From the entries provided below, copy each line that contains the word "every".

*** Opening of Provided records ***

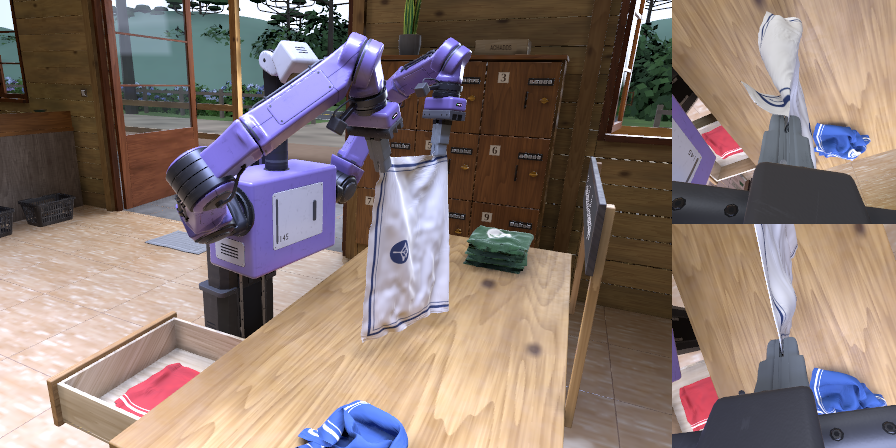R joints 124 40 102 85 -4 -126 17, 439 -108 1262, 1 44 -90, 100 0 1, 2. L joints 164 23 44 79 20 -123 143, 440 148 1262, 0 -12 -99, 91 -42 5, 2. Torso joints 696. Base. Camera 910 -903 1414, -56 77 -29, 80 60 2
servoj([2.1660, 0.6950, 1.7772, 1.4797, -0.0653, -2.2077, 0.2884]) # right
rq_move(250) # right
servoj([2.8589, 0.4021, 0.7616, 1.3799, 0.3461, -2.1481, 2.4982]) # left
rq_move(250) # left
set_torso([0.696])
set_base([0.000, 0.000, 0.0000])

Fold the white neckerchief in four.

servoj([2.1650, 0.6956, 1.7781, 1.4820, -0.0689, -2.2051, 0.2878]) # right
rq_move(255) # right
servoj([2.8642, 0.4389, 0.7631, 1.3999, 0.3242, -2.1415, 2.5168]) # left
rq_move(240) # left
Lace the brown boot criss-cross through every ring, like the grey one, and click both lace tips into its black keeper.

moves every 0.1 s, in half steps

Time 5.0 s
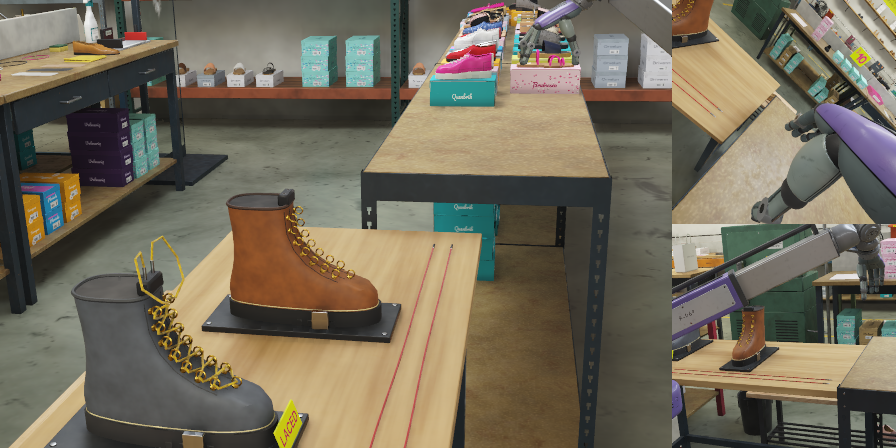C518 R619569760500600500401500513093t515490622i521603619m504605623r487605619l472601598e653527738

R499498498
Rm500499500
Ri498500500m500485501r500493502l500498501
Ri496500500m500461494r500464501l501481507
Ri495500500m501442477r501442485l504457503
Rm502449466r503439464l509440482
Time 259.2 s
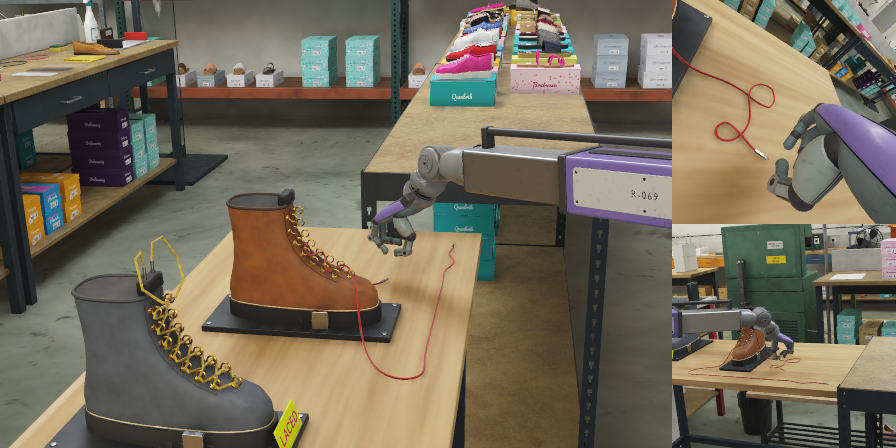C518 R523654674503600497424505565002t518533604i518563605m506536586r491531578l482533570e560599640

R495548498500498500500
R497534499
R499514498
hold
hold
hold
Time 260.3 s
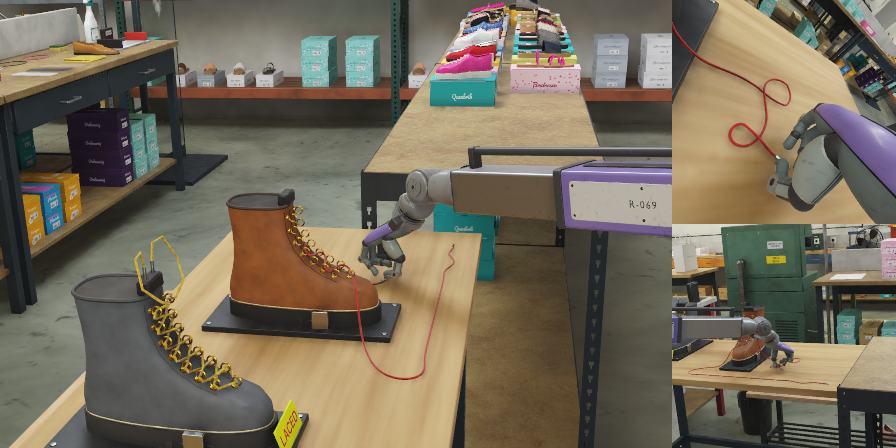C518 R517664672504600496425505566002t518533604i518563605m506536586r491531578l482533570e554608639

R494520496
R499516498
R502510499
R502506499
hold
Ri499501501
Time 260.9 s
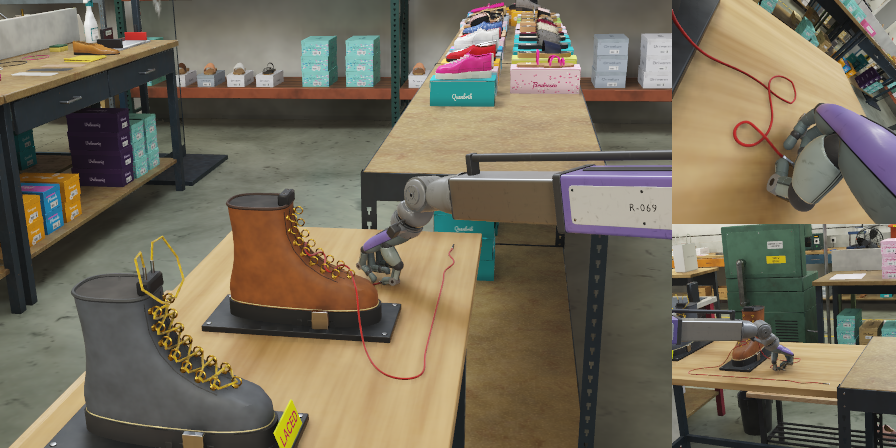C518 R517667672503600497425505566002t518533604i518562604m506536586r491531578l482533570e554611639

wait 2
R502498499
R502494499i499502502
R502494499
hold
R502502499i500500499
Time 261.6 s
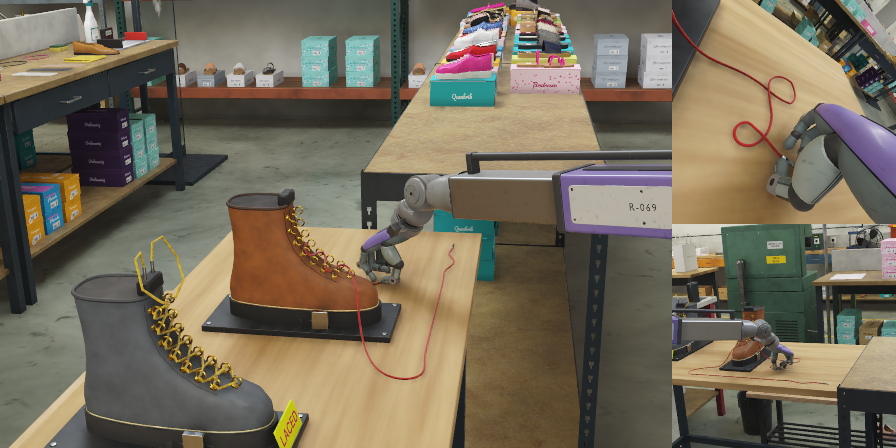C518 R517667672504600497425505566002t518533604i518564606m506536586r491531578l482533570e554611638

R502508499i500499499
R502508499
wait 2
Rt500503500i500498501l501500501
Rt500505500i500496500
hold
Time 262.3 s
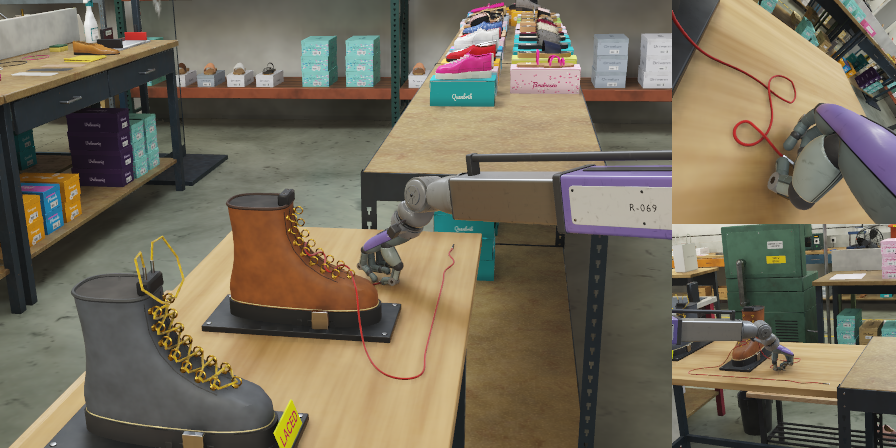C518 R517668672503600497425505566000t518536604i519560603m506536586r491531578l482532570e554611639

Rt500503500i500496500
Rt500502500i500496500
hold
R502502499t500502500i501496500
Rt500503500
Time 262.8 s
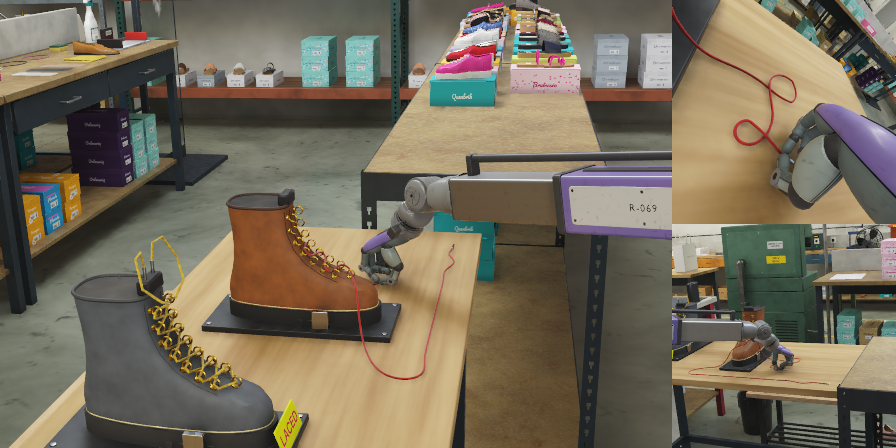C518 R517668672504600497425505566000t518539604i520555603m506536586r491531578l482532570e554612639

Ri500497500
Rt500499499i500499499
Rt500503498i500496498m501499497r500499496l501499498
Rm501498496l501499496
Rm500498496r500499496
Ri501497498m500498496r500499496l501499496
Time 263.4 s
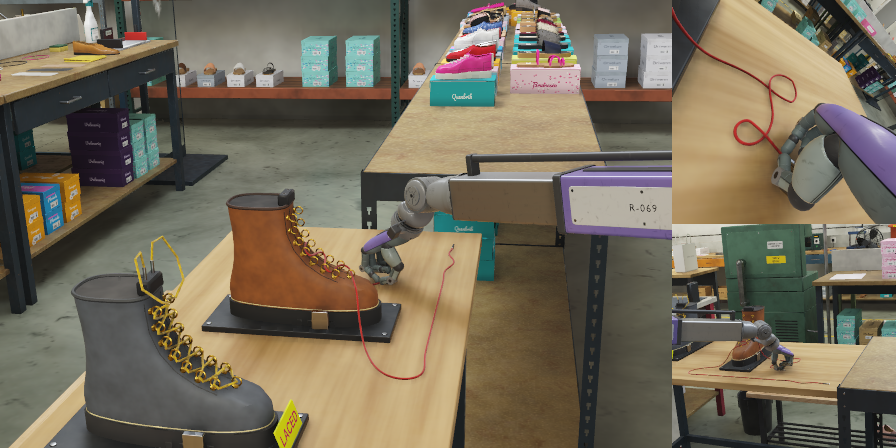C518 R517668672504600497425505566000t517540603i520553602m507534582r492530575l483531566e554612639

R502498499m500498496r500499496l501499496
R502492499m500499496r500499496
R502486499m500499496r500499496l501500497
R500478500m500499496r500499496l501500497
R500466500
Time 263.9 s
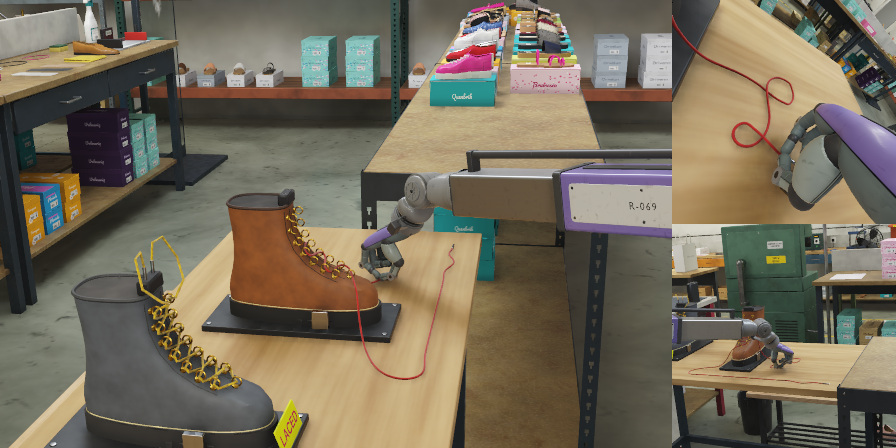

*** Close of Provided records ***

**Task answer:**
Lace the brown boot criss-cross through every ring, like the grey one, and click both lace tips into its black keeper.
moves every 0.1 s, in half steps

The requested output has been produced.